FIG. 6 is a schematic view of a thermal printing system 110 in accordance with the present invention.
In this invention, “thermal printing” refers to those processes that transfer colorant from a ribbon to a substrate by use of localized heat. Typically, thermal printing is accomplished by a non-impact system that transfers colorant by the simultaneous application of localized heat and pressure. A system that transfers colorant predominantly by impact would not be considered to generate a significant amount of localized heat during the impact to qualify as a thermal printing system. The term “colorant” is used herein to mean a media capable of providing an image or indicia on the surface of a thermal print receptive sheeting. The colorant may be a binder media that contains a pigment(s), a dye(s), or a combination thereof. The colorant is transferred to a thermal print receptive sheeting by a thermal print head that contains, for example, resistive elements, ribbon-contacting elements in a laser system, electronic elements, thermally activated valve elements, inductive elements, thermopile elements, and the like. The term “thermal print head” refers to the mechanism or mechanisms that provide the localized heat for the transfer of colorant. A preferred mechanism for transferring colorant comprises heatable resistive elements in a thermal print head of a thermal mass transfer printing system. Using the method and systems of the invention, indicia may be formed which includes alphanumeric characters, logos, or graphic information upon the thermal print receptive substrate.

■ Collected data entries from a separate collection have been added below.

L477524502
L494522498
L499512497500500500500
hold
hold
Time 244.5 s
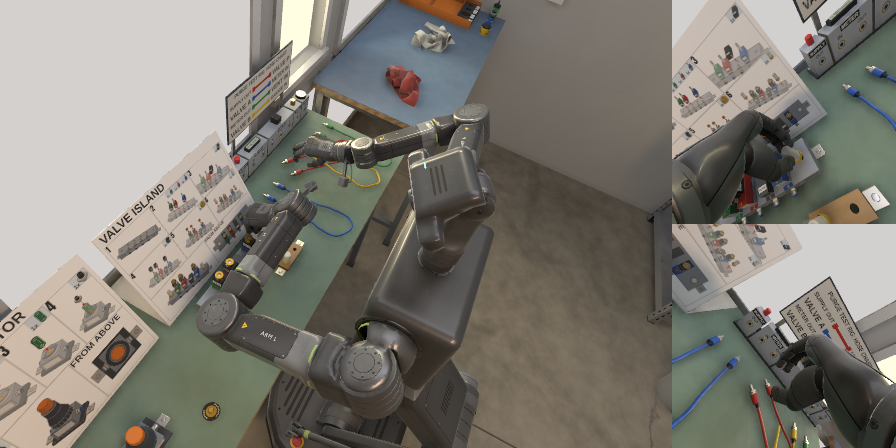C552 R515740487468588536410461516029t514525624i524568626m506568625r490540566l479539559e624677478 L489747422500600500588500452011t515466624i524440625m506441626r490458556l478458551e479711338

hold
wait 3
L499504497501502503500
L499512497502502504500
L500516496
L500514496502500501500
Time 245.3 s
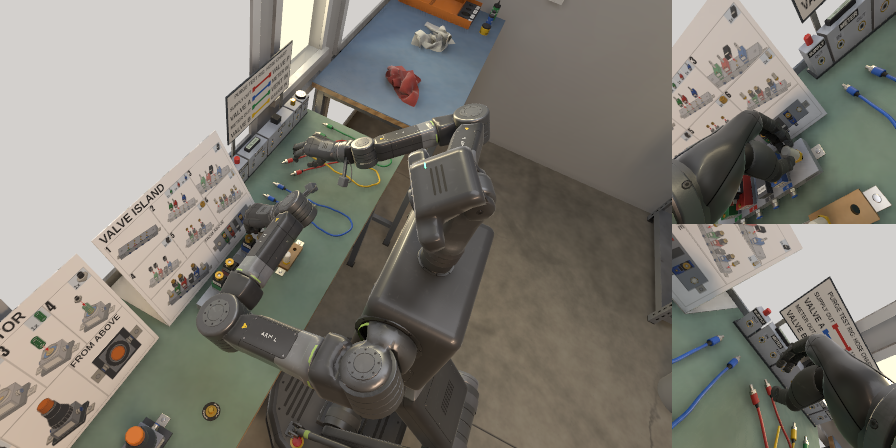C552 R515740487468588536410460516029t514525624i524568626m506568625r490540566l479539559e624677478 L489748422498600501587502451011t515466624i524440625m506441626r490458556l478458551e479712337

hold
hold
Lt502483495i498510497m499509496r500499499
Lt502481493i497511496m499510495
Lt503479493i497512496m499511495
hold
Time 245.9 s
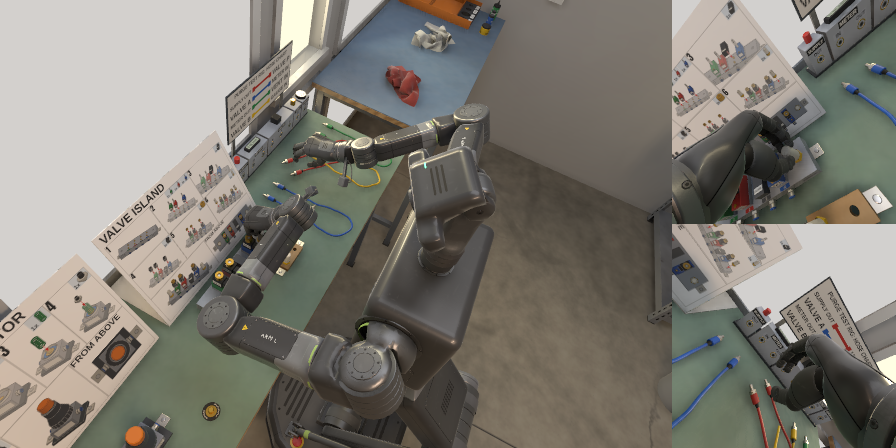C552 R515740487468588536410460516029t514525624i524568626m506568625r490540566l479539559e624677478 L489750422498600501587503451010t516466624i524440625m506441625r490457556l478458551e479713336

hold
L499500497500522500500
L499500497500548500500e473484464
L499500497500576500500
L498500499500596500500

FIG. 3 schematically illustrates a thermal print head arrangement 40 of the invention. Print head arrangement 40 is shown to comprise a platen 42 and an elongate thermal print head 44. A thermal print receptive sheeting 46 is shown disposed therebetween. Sheeting 46 may take the form of, for example, a continuous roll of sheeting or a number of individual sheets each fed individually past print head 44. Print head 44 may comprise ribbon-engaging elements which place the ribbon in contact with the thermal print receptive sheeting by applying a slight degree of pressure thereon. Heatable resistive elements or any other suitable means for providing localized heat may then operate to transfer the colorant to the sheeting. Elongate print head 44 preferably includes a row of discrete heating elements that operably transfer colorant from a ribbon to a thermal print receptive sheeting by heating means known in the art. The length of the heating element row defines a dimension L, which is substantially parallel to a first direction generally indicated by arrow y in FIG. 3. L is the maximum length of sheeting 46 that can be printed upon by print head arrangement 40 in one print operation cycle, described more particularly below. Length L of print head 44 may be any reasonable dimension, but generally is from about 1 to 38 centimeters, preferably about 4 to 27 centimeters, more preferably about 10 or about 16 centimeters. Print head 44 may be the same print head 32 used in known print head arrangement 11 (FIG. 1), in which case, dimensions S and L of FIGS. 1 and 3, respectively, may be equal.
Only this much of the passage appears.